伊集院忠朗畢恭畢敬地端著勺子,口中唸唸有詞:“八幡大菩薩,您就看著吧,諸位,在下先去了。”說完喁了一口,遞給島津忠長。島津忠長什麼也沒有說,喝了一口後,又遞給川上經久。
“哦,多麼甜的泉水啊,甜得讓人無法形容。”川上經久咕咚喝了一口,最後歸還給了又遞給樺山忠助。
“哈哈哈……”樺山忠助卻笑了,“就這樣死去,大家說的話怎麼聽起來就像撒謊一樣。哈哈……”這個時候,不知從哪裡傳來蒼鷹的叫聲,仔細一聽,溪流聲中還似和著河鹿的低聲嘆息……
弘治三年(1557)五月二十一日,從黎明時分起,東南風就猛烈地颳著,發白的天空風起雲湧。島津家軍勢先手陣的人馬,已經前進到間根地區左翼最邊上的大口橋附近。預料到戰鬥可能會在早晨打響,他們早就作好了準備。

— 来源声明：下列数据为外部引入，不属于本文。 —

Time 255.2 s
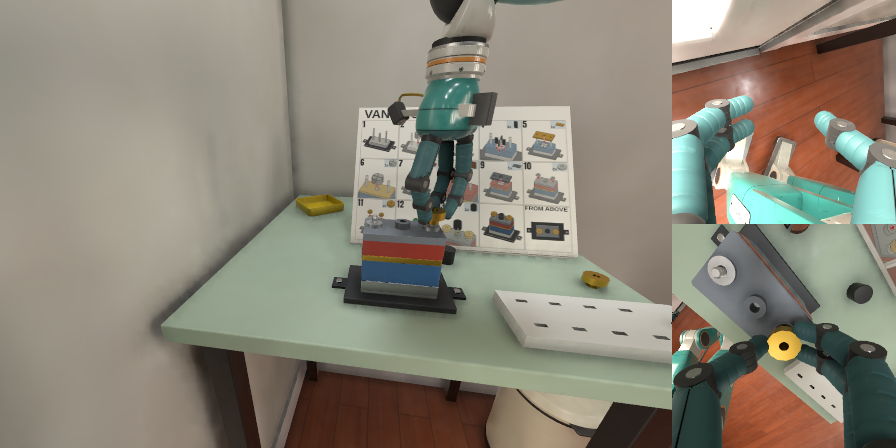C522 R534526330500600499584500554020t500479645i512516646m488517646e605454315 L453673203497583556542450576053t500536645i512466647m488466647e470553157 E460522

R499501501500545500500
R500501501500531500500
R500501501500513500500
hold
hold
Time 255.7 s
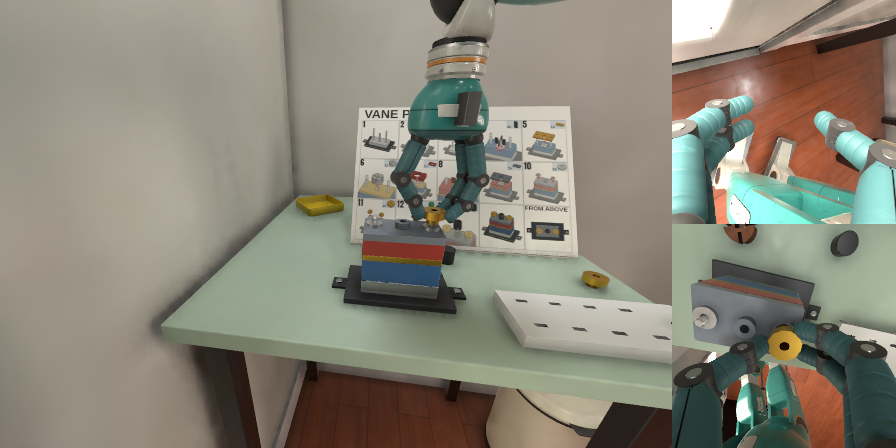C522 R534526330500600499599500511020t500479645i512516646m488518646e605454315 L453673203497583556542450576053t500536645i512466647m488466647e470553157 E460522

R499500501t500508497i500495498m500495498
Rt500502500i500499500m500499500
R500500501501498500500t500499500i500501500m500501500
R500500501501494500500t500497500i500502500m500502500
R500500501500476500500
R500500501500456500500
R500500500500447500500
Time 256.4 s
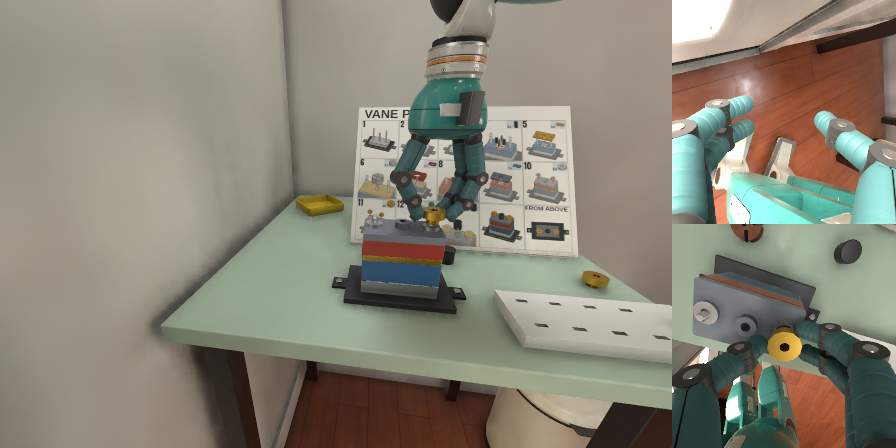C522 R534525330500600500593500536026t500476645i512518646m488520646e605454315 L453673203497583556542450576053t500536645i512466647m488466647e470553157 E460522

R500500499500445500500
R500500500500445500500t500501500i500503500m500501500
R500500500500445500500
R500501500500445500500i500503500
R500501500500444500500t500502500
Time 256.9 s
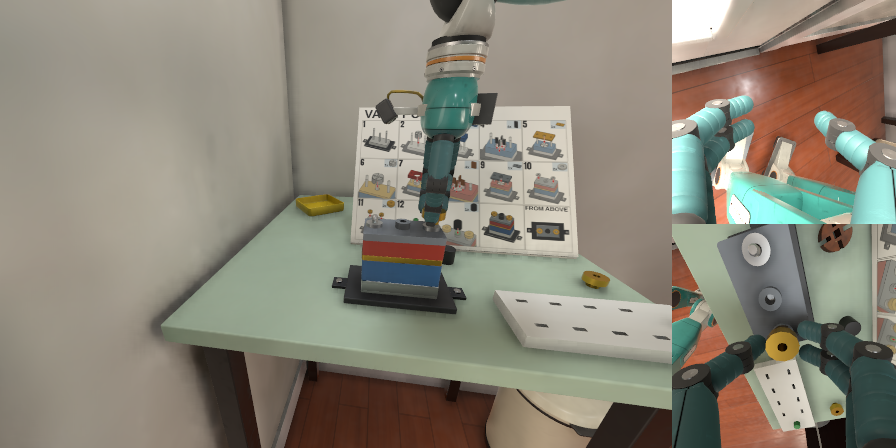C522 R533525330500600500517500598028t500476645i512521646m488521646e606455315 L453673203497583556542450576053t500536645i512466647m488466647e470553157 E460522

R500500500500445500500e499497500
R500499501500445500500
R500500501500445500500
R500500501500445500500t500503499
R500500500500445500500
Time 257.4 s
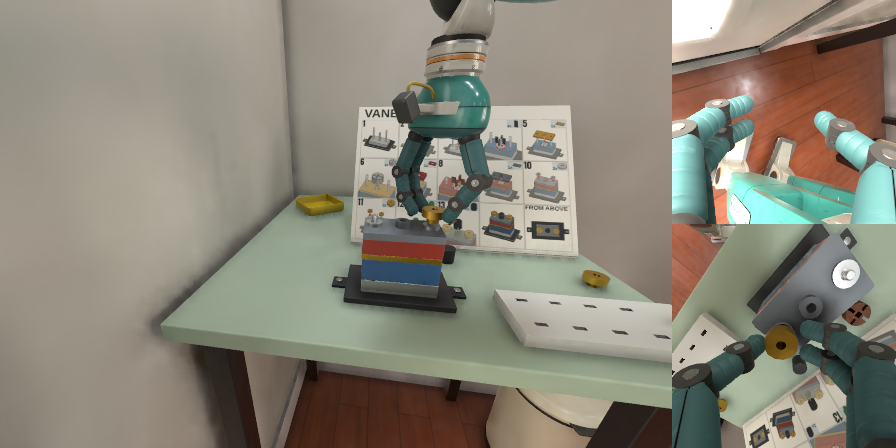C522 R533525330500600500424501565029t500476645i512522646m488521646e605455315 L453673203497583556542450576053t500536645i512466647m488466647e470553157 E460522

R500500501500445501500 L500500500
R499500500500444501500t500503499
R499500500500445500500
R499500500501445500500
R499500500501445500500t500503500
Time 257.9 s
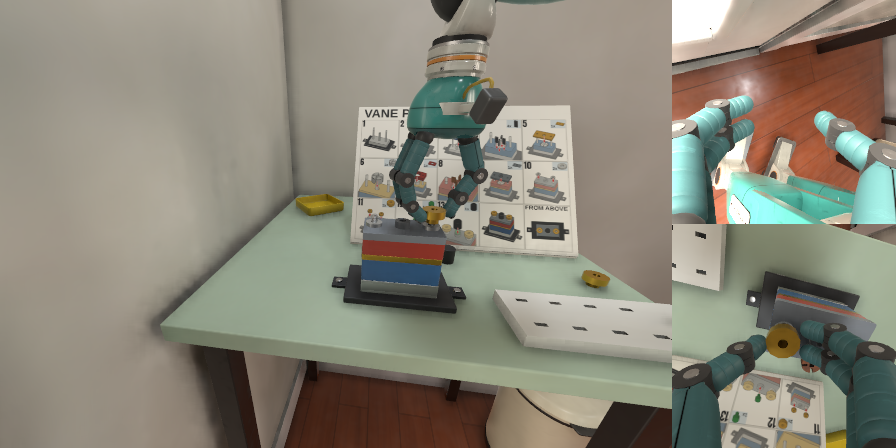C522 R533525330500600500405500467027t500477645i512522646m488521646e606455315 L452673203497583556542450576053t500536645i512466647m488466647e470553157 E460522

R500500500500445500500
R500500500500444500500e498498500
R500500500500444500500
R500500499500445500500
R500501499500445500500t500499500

天剛矇矇亮,羅氏家與北薩摩眾豪族的聯軍大營前面構築的防護柵欄看上去還不是很清楚。島津家軍勢先手陣的任務就是衝破柵欄,殺進敵人的大營。
“該吹進攻的號角了。”樺山忠助望著前方自言自語。短小精悍的他飛身上馬,顯得格外威武。
“喂,有敵人到柵欄外面來了,給我看清楚,到底是什麼人!”這個時候,聯軍大營計程車兵也有所發現了。
得到計程車兵稟報的大營前陣主將竹內久治也有些納悶。清晨,黑洞洞的柵欄露出一絲亮光,他似乎看到有一些黑影在外面晃動,在仔細定睛一看,竟然是島津家的軍勢。
“敵襲!敵襲!”大營中頓時響起了一邊預警之聲。似乎聯軍對於島津家軍勢的到來一點準備也沒有。事情的真相又是否是真的如此呢?顯然不是的。對次羅氏輝良早就有所準備。
羅氏輝良的手下志賀義親、竹內久治、安武民部,佐野親重等人,這小兒人乃是羅氏家第七常備番隊的猛將,打仗的時候,這些人總是衝擊在最前方的。對於島津家的來襲,這些人找就在羅氏輝良的安排下有所準備。由於山島津家的軍勢此前連續獲勝,所以,他們也絲毫不敢馬虎,在昨夜得知島津家軍勢在間根地區出現後,還沒等到天亮,他們就開始有所準備了。此時,此前派出的偵番還沒有回來,但是這些人的人馬都已經摩拳擦掌,準備大幹一場了。
“不要輕舉妄動。”
羅氏輝良命令道。他獨自騎馬登上大營中的一座小山丘,察看敵情。視野模糊,看不清到底有多少敵人。但是敵人一旦出來,就是天大的好事。若是敵人縮在大營前方周圍的山林中,那麼雙方就要慢慢對峙了。
“報!柵欄外的敵人乃是島津家伊集院家為首的人馬。”
正在偵番回來稟報之時,突然從大營前方傳來一陣陣震天的喊殺聲:“殺啊!殺啊!”
“嗬!終於開始了嗎?等著你們的進攻呢!”羅氏輝良聆聽了一會後,低聲自語道。
此時作為島津家先手陣的五千人,其中包含伊集院忠朗和島津忠長所率領的三千人,以及川上經久和樺山忠助所率領的二千人已經開始在羅氏家聯軍大營前排列其進攻陣型來。
伊集院忠朗勒住馬韁,像塑像一樣立在一處山坡上,一動不動。良久,他大喊一聲:“各位注意!”接著像風一樣催馬跑到陣前。
大戰開始。不,不如說是五千名島津家將士為了踏平羅氏家大營前的柵欄,捲起了一陣狂風。天漸漸地亮了,戰鼓咚咚,號角長鳴。